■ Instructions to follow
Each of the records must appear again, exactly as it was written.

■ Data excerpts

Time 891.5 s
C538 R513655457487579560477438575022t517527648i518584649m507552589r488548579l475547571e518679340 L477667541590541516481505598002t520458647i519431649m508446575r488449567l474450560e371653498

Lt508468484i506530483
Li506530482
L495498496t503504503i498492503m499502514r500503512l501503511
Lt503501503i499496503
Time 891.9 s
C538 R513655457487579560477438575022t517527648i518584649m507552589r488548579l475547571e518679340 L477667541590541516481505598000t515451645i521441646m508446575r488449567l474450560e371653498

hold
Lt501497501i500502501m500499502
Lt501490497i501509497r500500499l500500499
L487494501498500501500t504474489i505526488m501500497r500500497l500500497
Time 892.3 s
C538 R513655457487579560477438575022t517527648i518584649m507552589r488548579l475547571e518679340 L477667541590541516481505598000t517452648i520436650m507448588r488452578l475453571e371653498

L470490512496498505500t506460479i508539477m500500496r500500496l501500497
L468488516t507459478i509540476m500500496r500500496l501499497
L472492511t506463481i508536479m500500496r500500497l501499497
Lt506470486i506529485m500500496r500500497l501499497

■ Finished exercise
Time 891.5 s
C538 R513655457487579560477438575022t517527648i518584649m507552589r488548579l475547571e518679340 L477667541590541516481505598002t520458647i519431649m508446575r488449567l474450560e371653498

Lt508468484i506530483
Li506530482
L495498496t503504503i498492503m499502514r500503512l501503511
Lt503501503i499496503
Time 891.9 s
C538 R513655457487579560477438575022t517527648i518584649m507552589r488548579l475547571e518679340 L477667541590541516481505598000t515451645i521441646m508446575r488449567l474450560e371653498

hold
Lt501497501i500502501m500499502
Lt501490497i501509497r500500499l500500499
L487494501498500501500t504474489i505526488m501500497r500500497l500500497
Time 892.3 s
C538 R513655457487579560477438575022t517527648i518584649m507552589r488548579l475547571e518679340 L477667541590541516481505598000t517452648i520436650m507448588r488452578l475453571e371653498

L470490512496498505500t506460479i508539477m500500496r500500496l501500497
L468488516t507459478i509540476m500500496r500500496l501499497
L472492511t506463481i508536479m500500496r500500497l501499497
Lt506470486i506529485m500500496r500500497l501499497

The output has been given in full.